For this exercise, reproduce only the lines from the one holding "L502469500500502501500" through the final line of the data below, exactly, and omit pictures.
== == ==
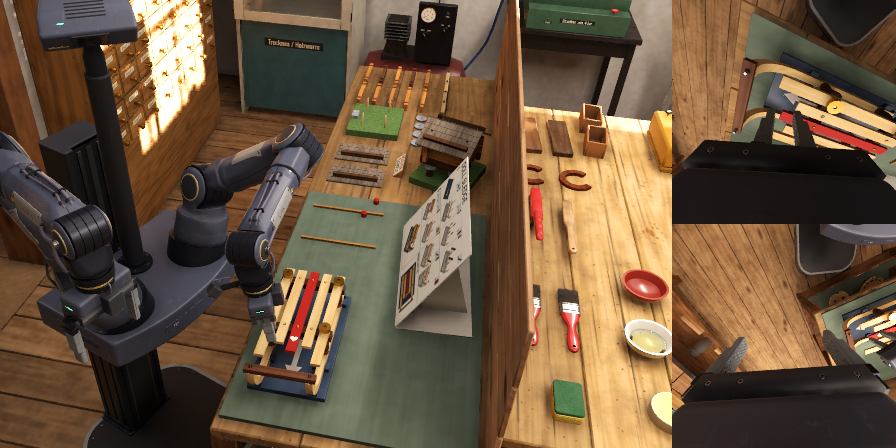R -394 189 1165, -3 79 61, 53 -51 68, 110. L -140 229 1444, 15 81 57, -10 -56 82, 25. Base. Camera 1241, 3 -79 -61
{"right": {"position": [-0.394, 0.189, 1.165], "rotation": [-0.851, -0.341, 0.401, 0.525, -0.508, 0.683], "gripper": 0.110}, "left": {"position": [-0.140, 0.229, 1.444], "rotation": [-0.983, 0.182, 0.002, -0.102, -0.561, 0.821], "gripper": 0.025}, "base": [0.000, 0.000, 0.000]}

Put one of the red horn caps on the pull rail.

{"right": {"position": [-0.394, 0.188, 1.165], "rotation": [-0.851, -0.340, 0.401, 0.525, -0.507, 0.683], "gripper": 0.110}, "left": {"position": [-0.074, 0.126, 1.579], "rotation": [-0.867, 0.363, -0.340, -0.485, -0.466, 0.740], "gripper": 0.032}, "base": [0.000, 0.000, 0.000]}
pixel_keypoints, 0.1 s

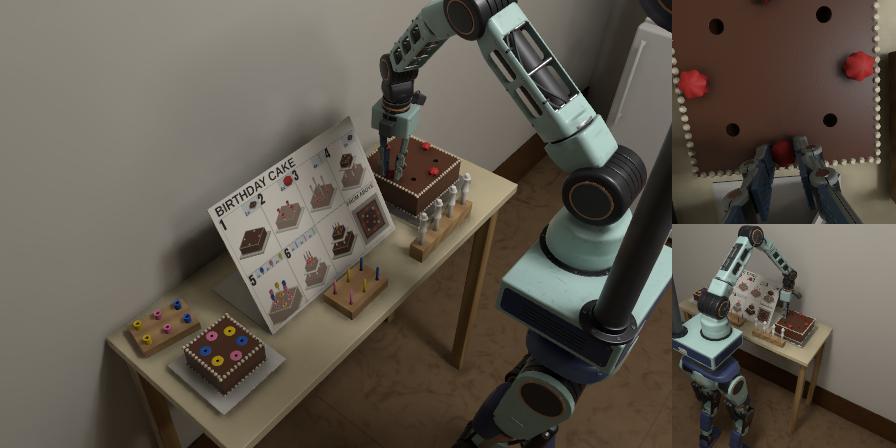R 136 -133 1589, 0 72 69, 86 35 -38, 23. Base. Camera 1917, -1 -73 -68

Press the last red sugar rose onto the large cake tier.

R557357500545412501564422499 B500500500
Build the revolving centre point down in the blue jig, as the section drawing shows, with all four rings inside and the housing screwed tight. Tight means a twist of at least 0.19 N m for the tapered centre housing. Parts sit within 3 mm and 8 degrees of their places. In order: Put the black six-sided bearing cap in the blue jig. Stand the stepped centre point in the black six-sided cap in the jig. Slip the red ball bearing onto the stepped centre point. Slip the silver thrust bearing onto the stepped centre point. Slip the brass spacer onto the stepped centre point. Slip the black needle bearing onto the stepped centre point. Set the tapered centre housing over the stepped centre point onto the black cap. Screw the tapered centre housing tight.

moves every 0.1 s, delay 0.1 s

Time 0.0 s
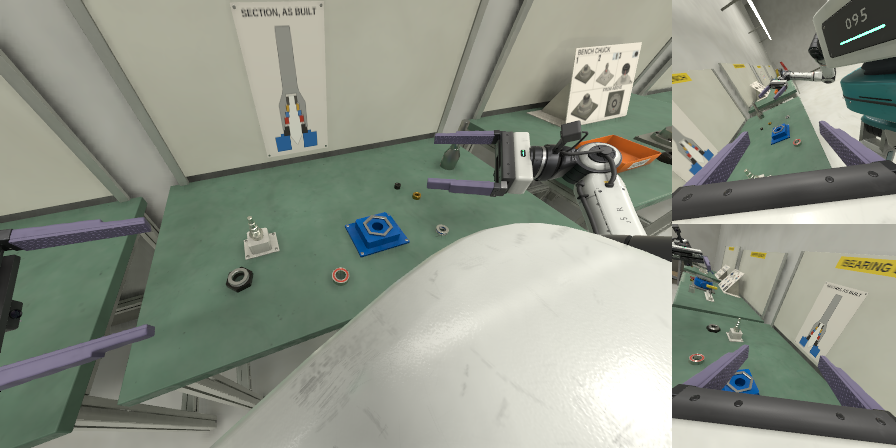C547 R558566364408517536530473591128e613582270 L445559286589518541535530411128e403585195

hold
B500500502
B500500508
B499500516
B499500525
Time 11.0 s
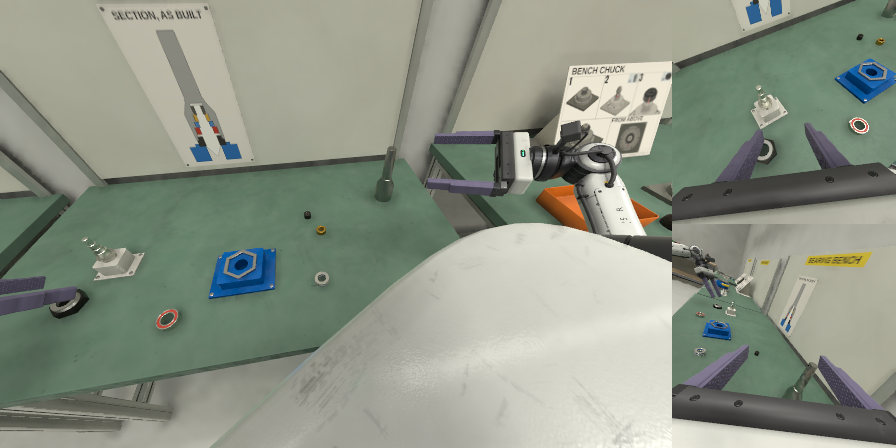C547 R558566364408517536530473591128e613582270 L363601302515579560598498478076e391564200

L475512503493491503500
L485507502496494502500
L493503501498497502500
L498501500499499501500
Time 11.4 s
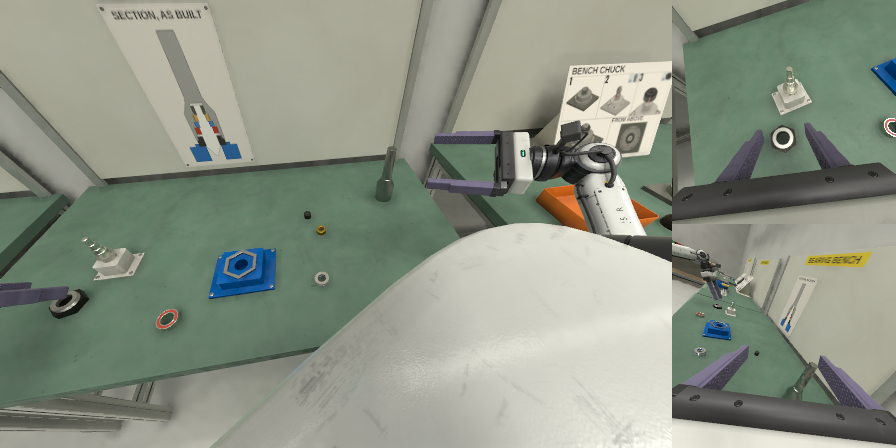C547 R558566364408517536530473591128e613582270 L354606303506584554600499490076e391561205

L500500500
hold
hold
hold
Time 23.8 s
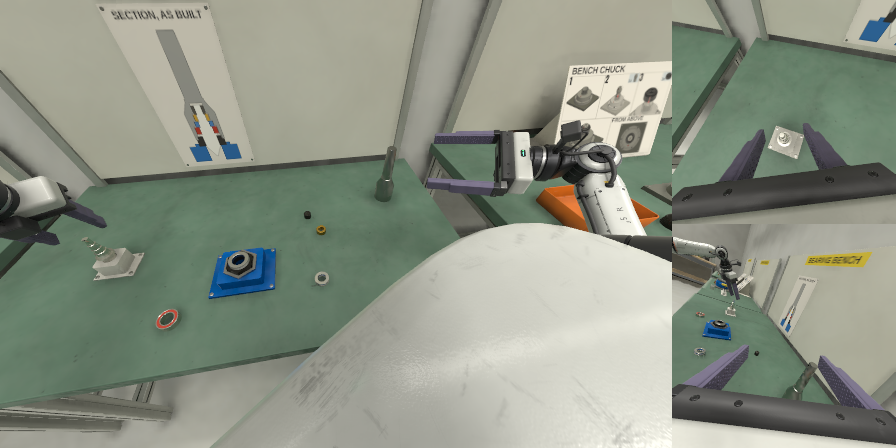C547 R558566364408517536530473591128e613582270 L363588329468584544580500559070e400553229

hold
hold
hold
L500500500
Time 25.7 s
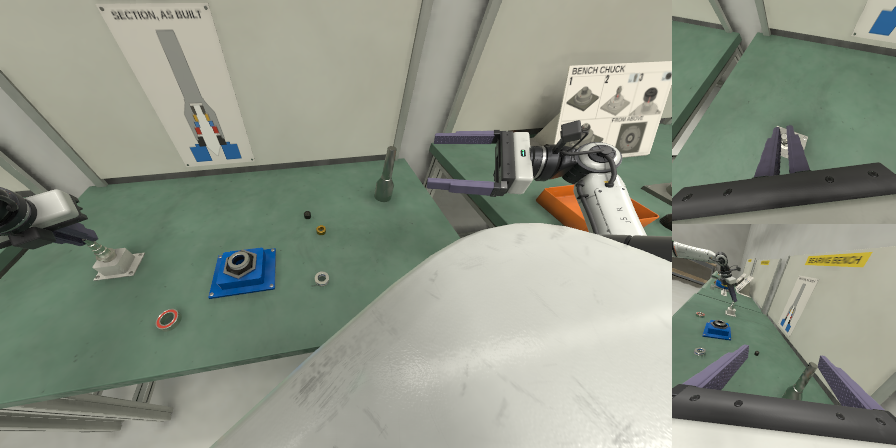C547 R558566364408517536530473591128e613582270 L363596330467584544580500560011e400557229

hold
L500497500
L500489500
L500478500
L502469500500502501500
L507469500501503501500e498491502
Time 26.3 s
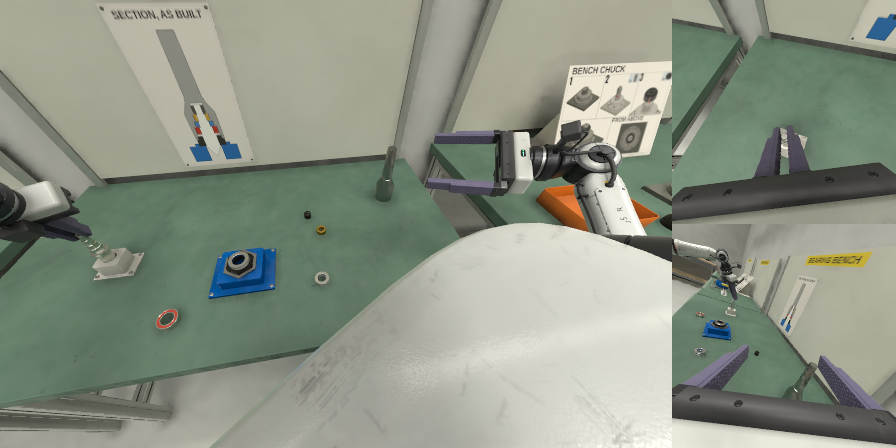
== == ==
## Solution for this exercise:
L502469500500502501500
L507469500501503501500e498491502
Time 26.3 s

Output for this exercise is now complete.